Data used in the Bennet Indicator were derived from the Comland data set; a processed subset of the Commercial Fisheries Database System (CFDBS). The derived Comland data set is available for download here.

55.1.2 Data extraction

For information regarding processing of CFDBS, please see Comland methods. The Comland dataset containing seafood landings data was subsetted to US landings after 1964 where revenue was \(\ge\) 0 for each Ecological Production Unit (i.e. Mid-Atlantic Bight, Georges Bank, and Gulf of Maine). Each EPU was run in an individual R script, and the code specific to Georges Bank is shown here.

55.1.3 Data analysis

Revenue earned by harvesting resources from a Large Marine Ecosystem (LME) at time t is a function of both the quantity landed of each species and the prices paid for landings.
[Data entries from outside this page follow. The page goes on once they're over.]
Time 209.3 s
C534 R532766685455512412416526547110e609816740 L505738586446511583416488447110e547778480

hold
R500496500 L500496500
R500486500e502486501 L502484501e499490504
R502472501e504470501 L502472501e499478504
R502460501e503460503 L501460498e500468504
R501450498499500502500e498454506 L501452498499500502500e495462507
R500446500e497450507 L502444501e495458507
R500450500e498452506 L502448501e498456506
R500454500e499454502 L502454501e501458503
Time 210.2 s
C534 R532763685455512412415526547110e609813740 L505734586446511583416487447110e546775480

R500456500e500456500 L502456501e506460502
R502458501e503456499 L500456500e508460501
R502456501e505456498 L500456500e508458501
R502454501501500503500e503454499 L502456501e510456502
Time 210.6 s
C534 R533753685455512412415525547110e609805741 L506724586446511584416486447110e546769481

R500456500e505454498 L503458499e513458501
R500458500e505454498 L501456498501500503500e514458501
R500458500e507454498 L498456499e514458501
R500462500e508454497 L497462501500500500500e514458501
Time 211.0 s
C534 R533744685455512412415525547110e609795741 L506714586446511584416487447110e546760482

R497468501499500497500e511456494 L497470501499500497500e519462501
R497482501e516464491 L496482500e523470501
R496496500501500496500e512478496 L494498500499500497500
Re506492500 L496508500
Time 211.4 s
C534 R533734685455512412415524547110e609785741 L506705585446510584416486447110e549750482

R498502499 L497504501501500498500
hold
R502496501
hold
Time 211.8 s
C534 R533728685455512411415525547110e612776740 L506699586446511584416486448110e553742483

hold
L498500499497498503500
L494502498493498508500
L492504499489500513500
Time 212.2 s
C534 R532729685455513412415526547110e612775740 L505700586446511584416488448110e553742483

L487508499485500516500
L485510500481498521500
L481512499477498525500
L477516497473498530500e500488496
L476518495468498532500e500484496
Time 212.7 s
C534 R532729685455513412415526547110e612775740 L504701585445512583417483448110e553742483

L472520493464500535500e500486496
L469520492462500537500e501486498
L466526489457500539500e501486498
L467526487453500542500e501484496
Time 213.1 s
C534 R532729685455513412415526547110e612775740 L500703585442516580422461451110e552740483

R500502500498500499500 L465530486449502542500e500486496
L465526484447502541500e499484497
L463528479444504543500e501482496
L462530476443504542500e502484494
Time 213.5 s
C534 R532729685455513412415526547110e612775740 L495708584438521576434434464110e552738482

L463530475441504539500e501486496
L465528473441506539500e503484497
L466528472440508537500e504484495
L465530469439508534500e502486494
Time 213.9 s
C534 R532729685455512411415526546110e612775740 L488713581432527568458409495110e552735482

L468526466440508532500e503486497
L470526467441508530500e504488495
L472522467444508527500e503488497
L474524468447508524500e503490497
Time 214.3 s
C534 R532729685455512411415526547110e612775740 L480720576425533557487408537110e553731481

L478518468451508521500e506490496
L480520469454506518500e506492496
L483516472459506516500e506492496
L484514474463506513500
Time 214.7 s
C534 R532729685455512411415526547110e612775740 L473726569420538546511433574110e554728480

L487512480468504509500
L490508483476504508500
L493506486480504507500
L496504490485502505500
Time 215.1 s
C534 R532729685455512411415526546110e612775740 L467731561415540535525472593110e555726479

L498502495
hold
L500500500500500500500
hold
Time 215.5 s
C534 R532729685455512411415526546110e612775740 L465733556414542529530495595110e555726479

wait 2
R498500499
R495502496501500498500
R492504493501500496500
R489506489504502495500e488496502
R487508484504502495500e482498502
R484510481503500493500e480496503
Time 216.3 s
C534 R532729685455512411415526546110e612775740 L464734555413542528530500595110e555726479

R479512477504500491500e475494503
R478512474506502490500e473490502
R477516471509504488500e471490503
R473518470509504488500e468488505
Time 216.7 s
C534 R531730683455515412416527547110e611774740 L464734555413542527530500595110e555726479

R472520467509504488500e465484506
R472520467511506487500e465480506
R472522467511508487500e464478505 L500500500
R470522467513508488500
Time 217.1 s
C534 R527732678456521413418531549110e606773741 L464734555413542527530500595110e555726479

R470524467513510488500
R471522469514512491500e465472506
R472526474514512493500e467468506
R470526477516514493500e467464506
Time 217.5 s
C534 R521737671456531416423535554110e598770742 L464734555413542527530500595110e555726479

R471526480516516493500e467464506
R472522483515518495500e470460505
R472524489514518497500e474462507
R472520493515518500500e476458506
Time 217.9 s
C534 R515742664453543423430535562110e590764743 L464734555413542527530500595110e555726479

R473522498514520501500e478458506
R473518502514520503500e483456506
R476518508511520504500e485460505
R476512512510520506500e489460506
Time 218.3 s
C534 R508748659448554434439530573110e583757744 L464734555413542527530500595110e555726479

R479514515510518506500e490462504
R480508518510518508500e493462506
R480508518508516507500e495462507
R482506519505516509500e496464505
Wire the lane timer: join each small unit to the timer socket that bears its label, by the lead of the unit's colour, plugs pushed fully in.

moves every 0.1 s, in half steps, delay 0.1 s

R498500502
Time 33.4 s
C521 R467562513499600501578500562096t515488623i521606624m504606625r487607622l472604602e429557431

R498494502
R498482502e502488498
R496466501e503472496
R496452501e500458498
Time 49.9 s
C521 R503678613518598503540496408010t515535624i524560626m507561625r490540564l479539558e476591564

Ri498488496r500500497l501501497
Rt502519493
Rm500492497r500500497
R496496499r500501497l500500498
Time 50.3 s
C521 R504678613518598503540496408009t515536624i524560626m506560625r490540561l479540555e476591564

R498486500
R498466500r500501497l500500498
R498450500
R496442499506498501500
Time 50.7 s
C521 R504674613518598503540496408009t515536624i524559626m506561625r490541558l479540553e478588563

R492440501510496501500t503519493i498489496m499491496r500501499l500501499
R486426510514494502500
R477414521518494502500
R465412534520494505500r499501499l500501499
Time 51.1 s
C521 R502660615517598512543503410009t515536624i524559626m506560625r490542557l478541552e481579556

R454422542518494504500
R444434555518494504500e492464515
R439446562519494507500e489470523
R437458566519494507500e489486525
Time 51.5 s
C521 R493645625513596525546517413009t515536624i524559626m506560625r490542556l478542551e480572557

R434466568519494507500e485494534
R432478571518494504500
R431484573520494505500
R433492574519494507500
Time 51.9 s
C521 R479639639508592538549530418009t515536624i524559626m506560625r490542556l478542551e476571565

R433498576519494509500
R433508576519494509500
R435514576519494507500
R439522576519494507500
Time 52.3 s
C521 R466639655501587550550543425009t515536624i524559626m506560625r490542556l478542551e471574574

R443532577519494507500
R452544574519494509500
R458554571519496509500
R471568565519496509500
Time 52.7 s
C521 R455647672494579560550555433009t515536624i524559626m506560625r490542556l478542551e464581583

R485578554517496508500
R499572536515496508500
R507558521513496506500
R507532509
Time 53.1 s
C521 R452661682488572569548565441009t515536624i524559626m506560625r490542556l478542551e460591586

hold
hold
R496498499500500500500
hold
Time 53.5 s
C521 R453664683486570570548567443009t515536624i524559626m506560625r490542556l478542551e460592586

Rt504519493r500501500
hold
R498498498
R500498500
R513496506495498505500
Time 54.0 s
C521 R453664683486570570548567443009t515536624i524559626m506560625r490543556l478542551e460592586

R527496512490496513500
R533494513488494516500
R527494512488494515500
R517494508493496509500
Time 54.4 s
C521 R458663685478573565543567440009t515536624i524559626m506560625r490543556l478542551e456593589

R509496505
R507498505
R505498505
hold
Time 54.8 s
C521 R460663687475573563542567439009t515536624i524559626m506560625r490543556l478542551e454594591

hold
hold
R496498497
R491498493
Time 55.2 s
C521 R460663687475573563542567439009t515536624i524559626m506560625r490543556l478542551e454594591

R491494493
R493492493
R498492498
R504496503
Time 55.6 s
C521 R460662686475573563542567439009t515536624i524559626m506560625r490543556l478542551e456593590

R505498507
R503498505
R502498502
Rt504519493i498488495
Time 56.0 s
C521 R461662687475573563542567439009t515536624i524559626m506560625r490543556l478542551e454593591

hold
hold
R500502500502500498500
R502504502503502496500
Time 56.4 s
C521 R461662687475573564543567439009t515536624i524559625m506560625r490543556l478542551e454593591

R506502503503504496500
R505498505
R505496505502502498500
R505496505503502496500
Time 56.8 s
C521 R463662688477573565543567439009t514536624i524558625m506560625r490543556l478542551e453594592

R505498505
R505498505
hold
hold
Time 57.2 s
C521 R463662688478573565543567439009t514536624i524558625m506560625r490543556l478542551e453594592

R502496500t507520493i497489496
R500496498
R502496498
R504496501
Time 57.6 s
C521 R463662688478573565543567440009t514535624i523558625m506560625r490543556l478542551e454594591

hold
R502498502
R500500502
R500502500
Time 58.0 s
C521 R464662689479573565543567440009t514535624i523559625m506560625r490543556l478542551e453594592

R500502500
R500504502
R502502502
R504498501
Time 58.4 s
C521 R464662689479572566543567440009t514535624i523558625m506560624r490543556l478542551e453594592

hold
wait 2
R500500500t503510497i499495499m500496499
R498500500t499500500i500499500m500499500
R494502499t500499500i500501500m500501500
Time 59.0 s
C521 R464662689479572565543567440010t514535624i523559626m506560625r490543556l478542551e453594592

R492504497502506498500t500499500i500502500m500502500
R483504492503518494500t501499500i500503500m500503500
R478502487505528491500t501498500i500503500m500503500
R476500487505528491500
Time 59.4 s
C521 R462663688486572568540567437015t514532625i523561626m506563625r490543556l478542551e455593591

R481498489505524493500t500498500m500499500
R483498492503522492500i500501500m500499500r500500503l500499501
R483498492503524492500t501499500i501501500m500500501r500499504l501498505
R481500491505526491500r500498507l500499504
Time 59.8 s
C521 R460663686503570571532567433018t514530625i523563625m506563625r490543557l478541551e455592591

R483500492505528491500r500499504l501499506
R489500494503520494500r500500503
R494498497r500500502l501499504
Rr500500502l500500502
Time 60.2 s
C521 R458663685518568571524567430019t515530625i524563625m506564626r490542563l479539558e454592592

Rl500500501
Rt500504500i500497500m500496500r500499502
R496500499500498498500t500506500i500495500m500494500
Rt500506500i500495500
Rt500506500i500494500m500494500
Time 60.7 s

Changes in revenue between any two years depends on both prices and quantities in each year, and both may be changing simultaneously. For example, an increase in the harvest of higher priced species, such as scallops can lead to an overall increase in total revenue from an LME between time periods even if quantities landed of other species decline. Although measurement of revenue change is useful, the ability to see what drives revenue change, whether it is changing harvest levels, the mix of species landed, or price changes provides additional valuable information. Therefore, it is useful to decompose revenue change into two parts, one which is due to changing quantities (or volumes), and a second which is due to changing prices. In an LME, the quantity component will yield useful information about how the species mix of harvests are changing through time.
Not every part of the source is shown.